I've wanted to support this for a long time, but had a hard time figuring out how I wanted to implement it, exactly. I prefer to add features in a generic way where lots of different use cases can fit into the same thing, to keep the overall protocol feeling clean and consistent if possible. I also try to avoid making breaking changes, which means I'd ideally do it right the first time.
I thought about adding some sort of system specifically for chats, but that would duplicate a lot of the stuff that was already there. I thought about even having a window you could pop up that would connect to my IRC server, but that seemed silly, and would limit what kind of improvements I could make over what IRC is able to do.
I realized awhile back that, conceptually, maps are fancy chatrooms; you can visit them, see who else is there, and send messages that everyone else in that location can see. So it makes sense to build on that. So I thought it would be cool to have it where you can control multiple characters across multiple maps, and server-wide chats would involve putting a character (or a copy of a character) in a map that's agreed upon to be a chat, with other people doing the same thing.
But that feels like vastly over complicating everything and it would make clients handle a lot of tricky stuff that I don't think a client should have to support, and as cool as it would be it'd probably look clunky and confusing to people.

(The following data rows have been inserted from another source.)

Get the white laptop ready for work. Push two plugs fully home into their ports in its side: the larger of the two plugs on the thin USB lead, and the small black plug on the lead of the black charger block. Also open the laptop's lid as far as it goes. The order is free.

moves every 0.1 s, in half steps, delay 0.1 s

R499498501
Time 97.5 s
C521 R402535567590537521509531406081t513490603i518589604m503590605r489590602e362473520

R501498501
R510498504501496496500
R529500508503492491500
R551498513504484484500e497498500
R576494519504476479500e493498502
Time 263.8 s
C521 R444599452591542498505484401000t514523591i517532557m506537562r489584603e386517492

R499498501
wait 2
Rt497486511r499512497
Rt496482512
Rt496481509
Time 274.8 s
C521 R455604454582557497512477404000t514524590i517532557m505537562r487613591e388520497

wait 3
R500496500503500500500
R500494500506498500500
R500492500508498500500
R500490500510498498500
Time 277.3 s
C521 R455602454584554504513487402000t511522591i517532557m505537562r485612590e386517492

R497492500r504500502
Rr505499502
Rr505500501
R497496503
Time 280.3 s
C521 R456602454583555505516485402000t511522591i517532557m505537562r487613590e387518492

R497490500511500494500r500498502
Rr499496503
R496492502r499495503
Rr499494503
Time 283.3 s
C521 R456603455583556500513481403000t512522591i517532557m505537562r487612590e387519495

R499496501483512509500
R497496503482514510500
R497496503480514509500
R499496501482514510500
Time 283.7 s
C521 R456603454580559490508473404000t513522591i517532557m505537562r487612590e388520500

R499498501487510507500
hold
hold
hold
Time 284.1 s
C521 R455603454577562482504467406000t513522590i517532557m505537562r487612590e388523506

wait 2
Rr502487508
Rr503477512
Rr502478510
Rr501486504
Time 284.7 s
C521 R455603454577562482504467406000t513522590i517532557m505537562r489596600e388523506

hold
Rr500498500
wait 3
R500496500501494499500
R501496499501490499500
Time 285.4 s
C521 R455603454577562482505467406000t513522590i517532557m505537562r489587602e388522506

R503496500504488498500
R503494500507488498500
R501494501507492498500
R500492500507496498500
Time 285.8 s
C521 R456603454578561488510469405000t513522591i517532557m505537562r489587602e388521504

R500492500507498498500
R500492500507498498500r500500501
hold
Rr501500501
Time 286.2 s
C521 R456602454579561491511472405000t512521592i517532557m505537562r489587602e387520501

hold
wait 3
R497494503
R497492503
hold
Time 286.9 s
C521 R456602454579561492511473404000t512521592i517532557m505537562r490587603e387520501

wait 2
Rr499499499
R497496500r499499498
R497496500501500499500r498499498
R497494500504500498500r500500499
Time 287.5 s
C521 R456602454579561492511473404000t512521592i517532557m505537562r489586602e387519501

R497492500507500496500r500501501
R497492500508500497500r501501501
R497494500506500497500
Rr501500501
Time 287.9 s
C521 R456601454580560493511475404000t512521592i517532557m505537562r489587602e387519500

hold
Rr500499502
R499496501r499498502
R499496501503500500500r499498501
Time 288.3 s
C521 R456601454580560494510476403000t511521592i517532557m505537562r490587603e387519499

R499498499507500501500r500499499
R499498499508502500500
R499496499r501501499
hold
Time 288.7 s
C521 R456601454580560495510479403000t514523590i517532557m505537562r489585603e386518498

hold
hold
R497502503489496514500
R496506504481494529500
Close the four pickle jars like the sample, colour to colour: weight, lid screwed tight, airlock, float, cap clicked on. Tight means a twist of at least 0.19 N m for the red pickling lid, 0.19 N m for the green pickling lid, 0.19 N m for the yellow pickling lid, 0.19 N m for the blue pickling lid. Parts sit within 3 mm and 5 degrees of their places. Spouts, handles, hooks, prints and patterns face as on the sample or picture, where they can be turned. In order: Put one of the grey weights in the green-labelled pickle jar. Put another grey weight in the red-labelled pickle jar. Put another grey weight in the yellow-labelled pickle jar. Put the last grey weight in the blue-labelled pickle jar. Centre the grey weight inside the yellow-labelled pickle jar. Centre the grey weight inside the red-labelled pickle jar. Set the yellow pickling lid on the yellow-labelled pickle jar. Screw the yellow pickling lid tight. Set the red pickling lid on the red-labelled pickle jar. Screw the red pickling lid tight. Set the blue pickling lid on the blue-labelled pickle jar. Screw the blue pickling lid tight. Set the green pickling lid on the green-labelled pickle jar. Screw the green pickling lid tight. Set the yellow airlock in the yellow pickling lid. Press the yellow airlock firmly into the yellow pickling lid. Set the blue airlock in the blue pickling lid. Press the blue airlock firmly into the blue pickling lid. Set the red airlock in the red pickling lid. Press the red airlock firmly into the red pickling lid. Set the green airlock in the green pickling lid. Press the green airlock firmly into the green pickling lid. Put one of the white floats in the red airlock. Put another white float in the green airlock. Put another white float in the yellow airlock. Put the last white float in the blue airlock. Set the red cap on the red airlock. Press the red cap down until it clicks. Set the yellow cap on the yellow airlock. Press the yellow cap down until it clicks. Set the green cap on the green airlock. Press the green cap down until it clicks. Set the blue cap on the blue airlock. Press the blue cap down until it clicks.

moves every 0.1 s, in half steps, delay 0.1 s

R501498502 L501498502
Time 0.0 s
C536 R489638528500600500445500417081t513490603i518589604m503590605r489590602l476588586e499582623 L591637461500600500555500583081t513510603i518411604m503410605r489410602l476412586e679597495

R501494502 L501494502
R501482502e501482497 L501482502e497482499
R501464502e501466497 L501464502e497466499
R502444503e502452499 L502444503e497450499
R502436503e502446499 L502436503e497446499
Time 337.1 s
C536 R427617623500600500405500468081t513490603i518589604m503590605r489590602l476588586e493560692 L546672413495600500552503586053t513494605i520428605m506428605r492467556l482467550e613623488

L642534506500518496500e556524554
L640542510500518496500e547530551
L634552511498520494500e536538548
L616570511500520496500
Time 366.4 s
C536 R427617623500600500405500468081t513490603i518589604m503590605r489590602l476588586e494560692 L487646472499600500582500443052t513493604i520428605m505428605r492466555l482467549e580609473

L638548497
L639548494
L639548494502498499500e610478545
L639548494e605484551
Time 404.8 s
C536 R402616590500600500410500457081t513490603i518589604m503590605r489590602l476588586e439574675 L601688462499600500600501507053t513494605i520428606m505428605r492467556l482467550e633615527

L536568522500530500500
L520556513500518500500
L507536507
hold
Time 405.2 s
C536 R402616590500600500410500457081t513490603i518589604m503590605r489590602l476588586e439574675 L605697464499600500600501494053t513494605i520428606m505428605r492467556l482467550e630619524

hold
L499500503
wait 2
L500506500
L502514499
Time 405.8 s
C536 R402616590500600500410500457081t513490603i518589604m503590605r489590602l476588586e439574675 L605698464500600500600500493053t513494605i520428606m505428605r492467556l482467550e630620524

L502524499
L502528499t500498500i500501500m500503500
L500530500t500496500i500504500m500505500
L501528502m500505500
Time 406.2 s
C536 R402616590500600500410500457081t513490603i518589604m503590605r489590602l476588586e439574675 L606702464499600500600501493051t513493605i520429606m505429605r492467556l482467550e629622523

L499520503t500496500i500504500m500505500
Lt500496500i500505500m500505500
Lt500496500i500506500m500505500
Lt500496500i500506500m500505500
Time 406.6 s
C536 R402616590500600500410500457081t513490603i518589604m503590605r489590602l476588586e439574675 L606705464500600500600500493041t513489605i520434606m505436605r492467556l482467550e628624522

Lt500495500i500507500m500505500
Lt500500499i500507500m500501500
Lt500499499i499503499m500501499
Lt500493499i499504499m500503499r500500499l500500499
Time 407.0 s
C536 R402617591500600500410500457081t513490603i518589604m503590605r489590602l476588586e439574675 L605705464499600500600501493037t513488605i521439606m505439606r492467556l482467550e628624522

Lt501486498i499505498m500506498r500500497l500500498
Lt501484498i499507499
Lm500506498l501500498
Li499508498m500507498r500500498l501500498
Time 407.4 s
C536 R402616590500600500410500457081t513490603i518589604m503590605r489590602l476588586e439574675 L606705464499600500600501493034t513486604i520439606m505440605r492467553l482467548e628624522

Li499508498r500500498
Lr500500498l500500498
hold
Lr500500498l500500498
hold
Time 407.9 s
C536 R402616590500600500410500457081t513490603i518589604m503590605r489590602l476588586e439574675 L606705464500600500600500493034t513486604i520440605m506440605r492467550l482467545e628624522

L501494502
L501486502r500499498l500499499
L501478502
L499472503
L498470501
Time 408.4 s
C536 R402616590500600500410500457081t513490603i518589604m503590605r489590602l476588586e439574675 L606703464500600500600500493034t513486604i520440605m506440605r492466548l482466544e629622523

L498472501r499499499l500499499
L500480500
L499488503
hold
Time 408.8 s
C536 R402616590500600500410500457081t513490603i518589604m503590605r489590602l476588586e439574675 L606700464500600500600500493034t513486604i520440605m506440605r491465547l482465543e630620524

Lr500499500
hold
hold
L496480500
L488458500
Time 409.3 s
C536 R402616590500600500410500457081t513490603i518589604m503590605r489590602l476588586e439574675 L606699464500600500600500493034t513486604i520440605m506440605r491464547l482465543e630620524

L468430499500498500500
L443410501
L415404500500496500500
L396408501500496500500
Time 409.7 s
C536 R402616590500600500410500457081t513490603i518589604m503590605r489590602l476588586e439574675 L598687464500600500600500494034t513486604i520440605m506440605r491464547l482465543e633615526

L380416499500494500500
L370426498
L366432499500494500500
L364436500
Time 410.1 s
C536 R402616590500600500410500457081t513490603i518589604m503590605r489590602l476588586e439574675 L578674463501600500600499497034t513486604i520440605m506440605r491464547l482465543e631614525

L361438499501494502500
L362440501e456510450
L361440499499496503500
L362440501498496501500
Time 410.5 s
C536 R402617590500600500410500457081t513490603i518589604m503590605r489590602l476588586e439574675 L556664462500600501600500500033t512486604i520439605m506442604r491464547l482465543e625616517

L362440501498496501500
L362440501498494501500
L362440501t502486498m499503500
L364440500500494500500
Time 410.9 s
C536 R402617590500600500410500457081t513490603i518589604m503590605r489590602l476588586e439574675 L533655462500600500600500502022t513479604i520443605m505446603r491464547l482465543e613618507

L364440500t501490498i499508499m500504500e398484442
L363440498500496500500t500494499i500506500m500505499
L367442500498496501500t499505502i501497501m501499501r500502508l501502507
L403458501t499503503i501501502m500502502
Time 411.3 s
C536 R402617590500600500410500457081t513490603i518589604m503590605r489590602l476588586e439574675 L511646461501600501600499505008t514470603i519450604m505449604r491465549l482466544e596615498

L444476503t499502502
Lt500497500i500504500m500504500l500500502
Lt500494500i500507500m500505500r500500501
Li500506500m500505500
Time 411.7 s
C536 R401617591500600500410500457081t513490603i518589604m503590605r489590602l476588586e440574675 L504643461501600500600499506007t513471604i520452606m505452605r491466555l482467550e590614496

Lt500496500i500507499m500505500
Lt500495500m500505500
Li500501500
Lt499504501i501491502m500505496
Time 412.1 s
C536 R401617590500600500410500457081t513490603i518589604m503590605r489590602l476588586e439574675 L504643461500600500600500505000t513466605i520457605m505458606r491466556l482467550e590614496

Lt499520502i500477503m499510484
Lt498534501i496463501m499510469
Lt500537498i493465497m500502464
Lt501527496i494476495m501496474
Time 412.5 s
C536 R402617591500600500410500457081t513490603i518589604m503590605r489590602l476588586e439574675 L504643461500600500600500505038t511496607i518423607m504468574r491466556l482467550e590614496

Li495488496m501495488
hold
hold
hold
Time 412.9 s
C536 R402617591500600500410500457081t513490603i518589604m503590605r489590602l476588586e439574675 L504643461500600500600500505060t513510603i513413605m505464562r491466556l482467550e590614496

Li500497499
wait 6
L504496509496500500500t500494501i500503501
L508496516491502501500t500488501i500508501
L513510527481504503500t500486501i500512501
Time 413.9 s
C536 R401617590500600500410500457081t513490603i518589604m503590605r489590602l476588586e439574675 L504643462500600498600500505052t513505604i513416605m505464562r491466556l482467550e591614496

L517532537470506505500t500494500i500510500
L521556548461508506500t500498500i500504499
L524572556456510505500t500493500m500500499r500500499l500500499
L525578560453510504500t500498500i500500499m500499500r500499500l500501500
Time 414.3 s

Yesterday I realized there's a simpler solution that also builds on the concepts already there: There's a system in place for remotely listening in on events that happen on other maps, and remotely doing actions on other maps, including sending chat messages. This was originally set up with the idea that you would have a bot account sitting somewhere and it would remotely handle bot stuff in however many maps. You could technically already use this system for chats, if multiple people listened to chat on some remote map and remotely sent chat into it, but this required permissions to be set in a way that wasn't preferable, so I fixed that.
Now non-registered users can listen for events on other maps, and the maps themselves don't have to even be maps, nor do they have to exist in the database. There's a remote_chat
permission you can set on entities, and with that permission, you can listen to chat messages that happen inside the entity, remotely send chat into the entity, and find out who else is listening for chat in that entity, and no potentially unwanted extra permissions. The ability to see who else is listening for chat gives you that "member list" feature of a chatroom.
So the end result of this is that any entity can be a server-wide chatroom if its owner wants to opt into it being one. You can have an actual persistent entity like a user group be one (and you can set it up so that being a member of the group gives you access to join the chat), or have a map that you can visit and talk in alongside people talking remotely, or you can just make a quick temporary object that can act as a temporary party chat, or whatever really.
Now it needs support in the client, and commands for more easily working with this, like the ability to kick people from one of these remote chat setups. Those can come later.